Maar nu ben ik benieuwd naar hoe het leven van onze ouders in die tijd was. Waar hielden ze zich mee bezig? Waar spraken zij over? Wat was belangrijk voor hen? Wat was essentieel? Wat verschafte hen vreugde, wat veroorzaakte verdriet? Welke plannen hadden ze?

We verhuisden een aantal keer, maar de goede vriendschappen van mijn ouders bleven intact.
Toen mijn moeder overleed kwam een van de vroegere vriendinnen naar de crematie. Wij spraken elkaar kort, maar het was een warm gesprek. Ze woonde nog steeds in Den Haag. Niet ver van de plaats waar wij in de jaren vijftig woonden. Een goed verzorgde dame van tegen de tachtig. Weduwe inmiddels.

Nadat mijn vader was overleden kwam zij weer, zoals het goede vrienden betaamt. We spraken af, dat we contact met elkaar zouden opnemen. Dat deden we echt.
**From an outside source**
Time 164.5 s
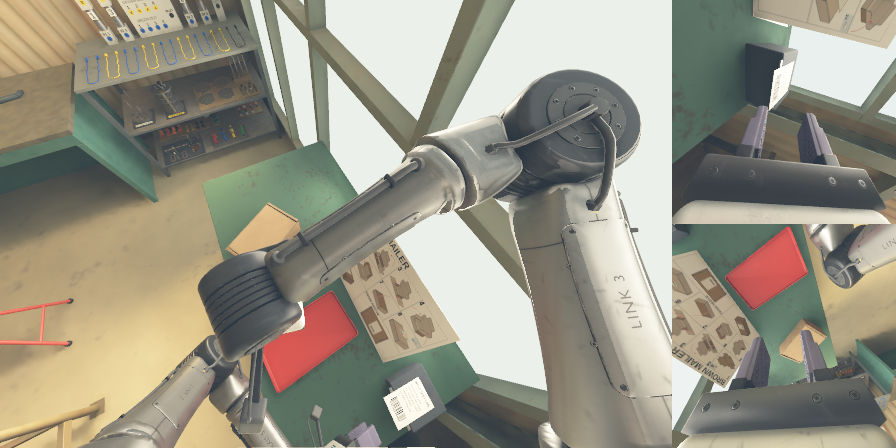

We bellen elkaar nu zelfs regelmatig. Sturen elkaar kunstkaarten. Raden elkaar boeken aan. En we ontmoeten elkaar. Het mooie is, dat we na een museumbezoek of een concert aan de praat raken over die Haagse tijd. Ik kom zaken aan de weet, die vaag waren, of waar ik alleen maar naar kon gissen, maar die voor de herinnering aan mijn ouders grote waarde hebben.

Door de bijzondere gesprekken met haar, gaan mijn ouders voor mij weer een beetje leven. En voor haar herleeft “die goede oude tijd”.